De esta manera, al leer algunas de las ficciones políticas del periodo de la Regeneración en De sobremesa y al retomar imaginarios sociales propios del siglo XIX colombiano en El Moro, desde la perspectiva literaria, pueden verse en acción algunas formas de consolidar historias y discursos: Rafael Núñez y su tiempo en su verosimilitud poética se convierte en una figura que encarna las ideas de progreso, civilización y orden, sostenidas por la mano invisible del único dios verdadero.

En esa misma dirección el Moro, caballo por demás, representa la metáfora de una Nación soñada por las élites en contraposición con las condiciones de posibilidad plenamente políticas de las otras clases sociales en convergencia.

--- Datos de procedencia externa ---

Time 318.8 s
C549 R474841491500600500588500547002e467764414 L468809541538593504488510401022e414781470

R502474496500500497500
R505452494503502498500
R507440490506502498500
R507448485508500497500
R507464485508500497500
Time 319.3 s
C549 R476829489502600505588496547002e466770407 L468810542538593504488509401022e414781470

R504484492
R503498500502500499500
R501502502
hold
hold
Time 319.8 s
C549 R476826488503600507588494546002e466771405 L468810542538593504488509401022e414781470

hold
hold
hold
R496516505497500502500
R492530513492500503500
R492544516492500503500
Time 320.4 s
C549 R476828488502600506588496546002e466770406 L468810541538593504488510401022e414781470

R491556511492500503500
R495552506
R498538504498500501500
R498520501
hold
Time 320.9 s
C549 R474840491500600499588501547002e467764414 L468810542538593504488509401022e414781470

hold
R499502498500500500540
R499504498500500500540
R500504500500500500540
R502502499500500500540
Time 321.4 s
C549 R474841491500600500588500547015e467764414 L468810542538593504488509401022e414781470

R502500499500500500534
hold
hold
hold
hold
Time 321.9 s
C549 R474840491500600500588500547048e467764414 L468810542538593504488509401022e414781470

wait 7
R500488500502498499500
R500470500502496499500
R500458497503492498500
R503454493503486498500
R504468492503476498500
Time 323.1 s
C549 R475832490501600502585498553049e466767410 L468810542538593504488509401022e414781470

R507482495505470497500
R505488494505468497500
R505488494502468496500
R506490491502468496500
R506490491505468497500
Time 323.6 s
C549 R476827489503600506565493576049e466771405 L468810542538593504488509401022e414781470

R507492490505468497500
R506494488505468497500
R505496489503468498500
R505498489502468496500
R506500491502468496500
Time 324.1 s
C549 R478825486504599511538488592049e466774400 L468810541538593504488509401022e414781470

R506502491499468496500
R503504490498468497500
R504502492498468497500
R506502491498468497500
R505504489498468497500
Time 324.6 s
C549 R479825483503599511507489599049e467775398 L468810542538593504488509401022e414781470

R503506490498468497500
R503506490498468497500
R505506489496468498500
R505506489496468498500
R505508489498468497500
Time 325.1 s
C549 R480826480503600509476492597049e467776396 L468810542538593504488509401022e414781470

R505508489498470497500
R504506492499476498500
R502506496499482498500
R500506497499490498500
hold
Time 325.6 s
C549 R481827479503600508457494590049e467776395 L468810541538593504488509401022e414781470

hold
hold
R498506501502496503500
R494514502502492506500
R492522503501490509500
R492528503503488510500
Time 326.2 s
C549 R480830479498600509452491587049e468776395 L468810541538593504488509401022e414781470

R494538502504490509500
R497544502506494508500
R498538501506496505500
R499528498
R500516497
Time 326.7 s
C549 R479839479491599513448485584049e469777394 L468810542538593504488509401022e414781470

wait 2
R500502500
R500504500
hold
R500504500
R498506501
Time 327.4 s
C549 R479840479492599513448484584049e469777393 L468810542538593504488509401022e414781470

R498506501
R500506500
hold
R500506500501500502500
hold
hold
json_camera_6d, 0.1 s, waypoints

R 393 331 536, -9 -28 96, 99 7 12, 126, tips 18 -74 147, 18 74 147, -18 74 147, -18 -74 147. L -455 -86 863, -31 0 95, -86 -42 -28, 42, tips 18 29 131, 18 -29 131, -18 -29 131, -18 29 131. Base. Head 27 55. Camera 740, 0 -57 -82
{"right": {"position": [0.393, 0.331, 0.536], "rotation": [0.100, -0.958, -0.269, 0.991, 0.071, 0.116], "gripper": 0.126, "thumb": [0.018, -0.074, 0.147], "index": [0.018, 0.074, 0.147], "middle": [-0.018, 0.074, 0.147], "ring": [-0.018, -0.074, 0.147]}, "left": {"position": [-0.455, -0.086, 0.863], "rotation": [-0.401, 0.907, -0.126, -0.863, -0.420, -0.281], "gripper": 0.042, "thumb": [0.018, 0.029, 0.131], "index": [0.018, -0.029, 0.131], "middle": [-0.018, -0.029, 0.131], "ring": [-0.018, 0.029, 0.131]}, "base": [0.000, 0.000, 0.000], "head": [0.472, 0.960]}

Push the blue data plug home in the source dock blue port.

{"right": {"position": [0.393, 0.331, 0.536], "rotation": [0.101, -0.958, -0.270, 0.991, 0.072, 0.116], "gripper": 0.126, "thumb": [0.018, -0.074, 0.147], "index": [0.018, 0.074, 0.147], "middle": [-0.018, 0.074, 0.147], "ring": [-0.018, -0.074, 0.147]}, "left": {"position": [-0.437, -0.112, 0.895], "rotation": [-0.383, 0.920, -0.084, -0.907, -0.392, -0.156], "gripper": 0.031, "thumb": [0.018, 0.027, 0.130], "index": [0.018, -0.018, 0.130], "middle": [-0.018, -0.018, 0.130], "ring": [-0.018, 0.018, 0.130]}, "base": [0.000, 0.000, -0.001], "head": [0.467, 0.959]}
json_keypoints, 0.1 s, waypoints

Para ambos casos está la máscara como recurso, el eufemismo, el agazape ideológico tras el protagonismo de un caballo; el decir de la literatura con la posibilidad que le da el juego de ficción y la responsabilidad de la historia frente a su verosimilitud. En otras palabras, la relación singular entre literatura e historia en el caso estudiado, pone en evidencia un juego de mediaciones discursivas, en las que el discurso ideológico de un momento histórico es homologado a las estructuras del discurso literario que le sirve de máscara.

A modo de síntesis puede afirmarse que en la literatura y en la historia hay figuras que se obstinan en no dejarse desarmar, como rostros que adhieren la máscara que los oculta hasta fundirse. Máscaras que se niegan a ser una cara más. Se han convertido en el ropaje más visible, en el único dispuesto para ser exhibido; por lo tanto, que se asumen reales. Hay otras que pueden ser develadas: la máscara cae a los pies de su señor. El estrépito depende de sus años; sus años, de la perseverancia de la pintura. Otras son envoltorio del que se vale algún discurso para di-simular-se en escrituras

 

Notas al pie

1 Este artículo deriva de la investigación Entre historia y literatura: ficciones políticas en Colombia, 1860-1914, monografía de Historia, Universidad Nacional de Colombia, 2004.

2 Representado en forma biográfica, sin olvidar que cada archivo engendra sus propias ficciones.